This weekend Soldier Field will showcase an up and coming, overachieving team with a new offensive attack. Not Marc Trestman’s Chicago Bears, but the 2-0 Fighting Illini.
Under new offensive coordinator Bill Cubit, the Illinois offense went off for 45 points against Cincinnati last week. The Washington Huskies will look to spoil the Illinois homecoming with their own offensive explosion.
Like the Illini, the Huskies have gotten off to a surprising start. Washington got some payback for their 28-26 loss to Boise State in the MAACO Bowl last season, blitzing the Broncos to a 38-6 final. The Huskies handed Boise State coach Chris Peterson his worst loss in seven seasons.
“Any time you have a team that goes out there and kind of dominates Boise State like that, that really doesn’t happen too much,” senior quarterback Nathan Scheelhaase said. “If you looked at Boise State over the last four or five years it doesn’t happen a lot.”
“They’re pretty explosive,” senior linebacker Jonathan Brown said. “I watched the Boise [State] game, they like to get the ball on the edge, they like to space the defense out and try to crease them in the middle, whether it be with a power, or a zone, and they can really turn a small play into a dynamic play, something I don’t think we’ve really seen up to this point.”

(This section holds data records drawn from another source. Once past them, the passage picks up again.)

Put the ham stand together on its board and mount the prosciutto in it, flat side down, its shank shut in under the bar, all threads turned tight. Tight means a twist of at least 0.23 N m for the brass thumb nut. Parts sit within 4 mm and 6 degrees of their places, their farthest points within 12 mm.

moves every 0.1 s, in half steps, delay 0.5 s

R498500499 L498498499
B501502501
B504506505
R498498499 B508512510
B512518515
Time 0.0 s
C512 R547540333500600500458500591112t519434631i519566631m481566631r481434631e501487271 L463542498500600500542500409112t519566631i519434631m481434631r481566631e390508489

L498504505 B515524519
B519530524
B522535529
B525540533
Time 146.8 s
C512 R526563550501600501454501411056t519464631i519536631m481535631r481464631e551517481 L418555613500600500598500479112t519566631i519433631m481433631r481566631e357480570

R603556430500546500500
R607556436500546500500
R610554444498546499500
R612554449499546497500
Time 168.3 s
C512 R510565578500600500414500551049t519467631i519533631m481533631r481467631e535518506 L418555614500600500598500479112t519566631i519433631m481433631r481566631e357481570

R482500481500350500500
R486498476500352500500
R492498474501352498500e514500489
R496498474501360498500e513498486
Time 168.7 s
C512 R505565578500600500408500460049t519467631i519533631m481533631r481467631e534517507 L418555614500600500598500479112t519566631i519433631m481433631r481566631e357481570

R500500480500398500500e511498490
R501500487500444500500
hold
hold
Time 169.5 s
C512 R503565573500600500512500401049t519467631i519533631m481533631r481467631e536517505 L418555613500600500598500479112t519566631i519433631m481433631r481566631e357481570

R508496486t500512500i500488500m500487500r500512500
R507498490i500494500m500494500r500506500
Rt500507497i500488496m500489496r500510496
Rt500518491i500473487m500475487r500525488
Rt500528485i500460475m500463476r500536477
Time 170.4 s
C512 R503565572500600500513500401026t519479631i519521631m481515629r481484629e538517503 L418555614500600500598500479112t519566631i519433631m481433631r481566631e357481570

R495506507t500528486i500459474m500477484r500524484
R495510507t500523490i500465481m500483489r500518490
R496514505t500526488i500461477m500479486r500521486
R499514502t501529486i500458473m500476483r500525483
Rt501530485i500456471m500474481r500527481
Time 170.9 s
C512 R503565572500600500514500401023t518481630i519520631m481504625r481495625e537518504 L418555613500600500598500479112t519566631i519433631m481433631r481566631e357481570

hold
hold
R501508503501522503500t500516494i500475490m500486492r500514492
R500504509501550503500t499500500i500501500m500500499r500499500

The Huskies were 7-6 last season, but won four of their final six games. Despite an overall disappointing season, Washington remained competitive, beating two top ten opponents in No. 8 Stanford and No. 7 Oregon State.
The Huskies run a fast-paced, no huddle attack. Washington has familiar faces on offense lead by senior quarterback Keith Price, junior running back Bishop Sankey, junior wide receiver Kasen Williams and All-American junior tight end Austin Seferian-Jenkins.
As a sophnore, Bishop led the team with 1,439 rushing yards and 16 rushing touchdowns and was third on the team with 33 receptions.
Bishop rushed for 161 yards and two touchdowns in his 2013 debut.
This Saturday Seferian-Jenkins will make his debut after serving a one-game suspension for pleading guilty to a drunk driving charge in July.
Seferian-Jenkins is a preseason All-American and was second on the team with 852 receiving yards and first on the team with seven receiving touchdowns a year ago. The team didn’t need the 6’6,” 275 pound tight end against Boise State, but his addition adds another threat to an already dangerous offense.
Brown has a game plan to stop Washington’s no huddle offense—now he just has to execute.
“Just getting the call in, getting lined up, recognizing formations, because that’s something as a defender you gotta do,” Brown said. “You gotta recognize where everyone is on the field and that’s something the pace kind of neutralizes—the thinking of the game.”
After allowing 34 points against Southern Illinois, defensive coordinator Tim Banks tried to switched things up against Cincinnati by subbing in six different players at the outside linebacker and star positions. After holding the Bearcats to 17 points, the strategy appeared to payoff.
“We made some strides from the first game to the second,” Banks said. “I don’t think we had any repeat mistakes, but obviously there were still some mistakes in this game, so we gotta get those things corrected and move onto the third game and hopefully not make the same mistakes.”
With the No. 19 ranking in the AP Poll, Washington is slated as the Illini’s first ranked opponent of the season. Illinois has lost five straight and 14 of their last 15 games against ranked opponents since beating No. 1 Ohio State 28-21 on Nov. 10, 2007.
Illinois went 0-2 against ranked opponents last year against No. 25 Michigan and No. 6 Ohio State, losing at a combined score of 97-22.
Coach Tim Beckman is 0-6 against ranked opponents. Recent history isn’t exactly on the Illini’s side, but this isn’t the first time these two teams have faced off against each other.
The Fighting Illini, led by the legendary Dick Butkus, topped the Huskies 17-7 in the 1964 Rose Bowl. Nearly 50 years later, Butkus will once again take the field in the series—this time he’ll be doing the coin toss.
History and rankings will mean nothing when the two teams meet in Chicago on Saturday. What will matter is who steps up.
So far, Illinois has done just that.
“We did the things we needed to when the time was called,” Scheelhaase said. “When we needed a fourth down stop by the defense that’s exactly what they came up with. When we needed a 99 yard drive by the offense that’s exactly what happened. When we see a team that starts to capitalize when the moment and opportunities are there, that’s something that speaks volumes into where we’re trying to go as a program.”